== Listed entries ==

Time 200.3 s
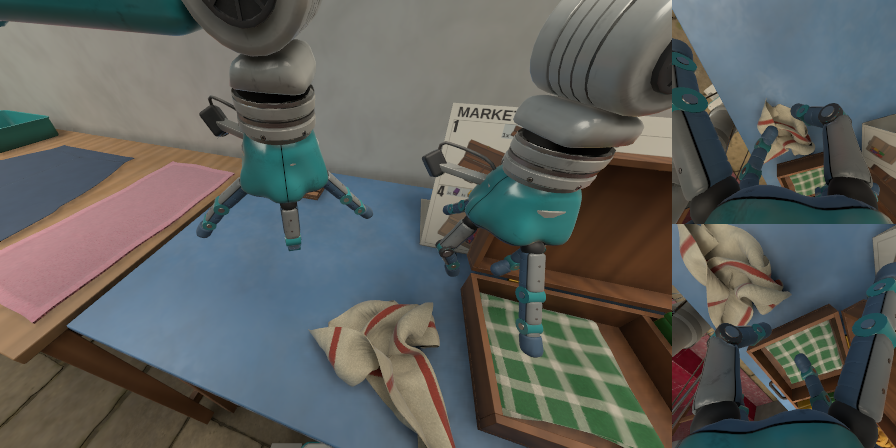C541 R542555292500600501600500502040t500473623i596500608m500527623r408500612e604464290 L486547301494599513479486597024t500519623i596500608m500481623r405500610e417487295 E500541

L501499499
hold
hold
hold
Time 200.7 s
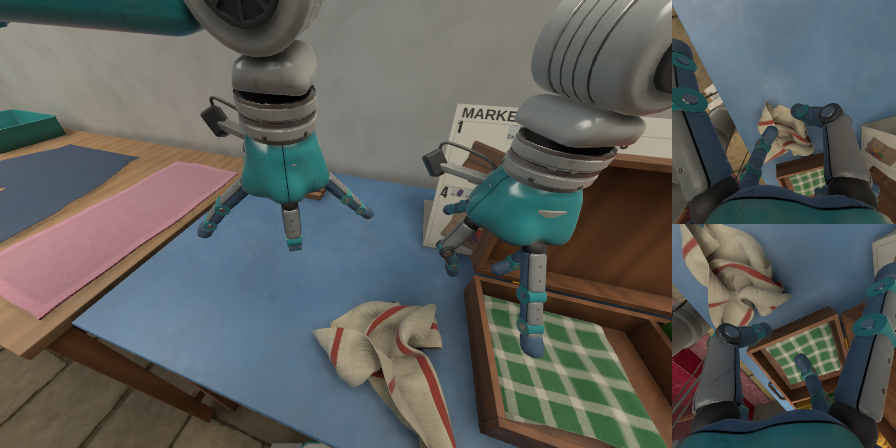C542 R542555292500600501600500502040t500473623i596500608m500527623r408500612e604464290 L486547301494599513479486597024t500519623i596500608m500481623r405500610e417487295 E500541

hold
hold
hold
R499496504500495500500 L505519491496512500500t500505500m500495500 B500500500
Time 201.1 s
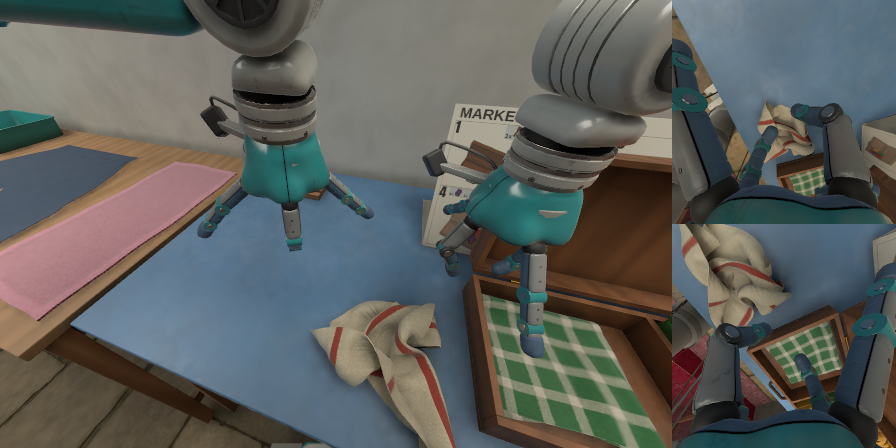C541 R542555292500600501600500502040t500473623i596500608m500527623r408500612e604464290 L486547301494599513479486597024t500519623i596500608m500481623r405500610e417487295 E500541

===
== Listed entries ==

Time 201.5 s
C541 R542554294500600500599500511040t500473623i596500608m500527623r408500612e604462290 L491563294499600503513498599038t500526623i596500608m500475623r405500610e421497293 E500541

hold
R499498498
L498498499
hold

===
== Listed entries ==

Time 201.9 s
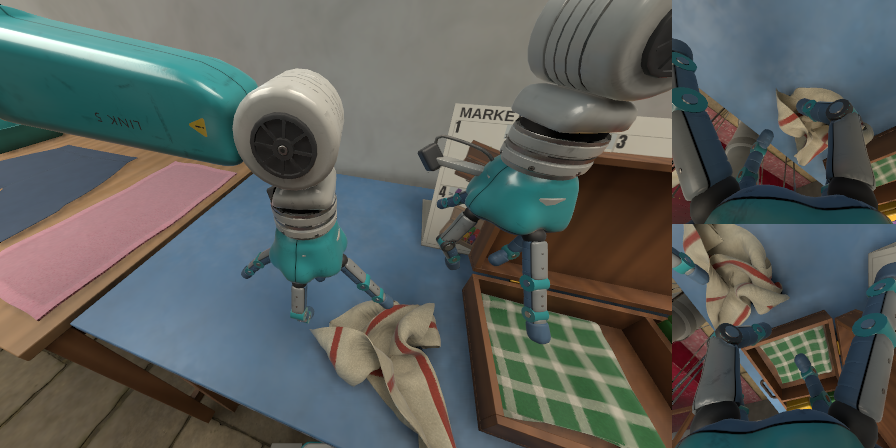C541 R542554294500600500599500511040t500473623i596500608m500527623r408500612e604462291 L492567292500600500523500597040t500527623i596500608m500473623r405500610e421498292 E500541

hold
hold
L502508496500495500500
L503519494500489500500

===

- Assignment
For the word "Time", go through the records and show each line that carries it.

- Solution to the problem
Time 200.3 s
Time 200.7 s
Time 201.1 s
Time 201.5 s
Time 201.9 s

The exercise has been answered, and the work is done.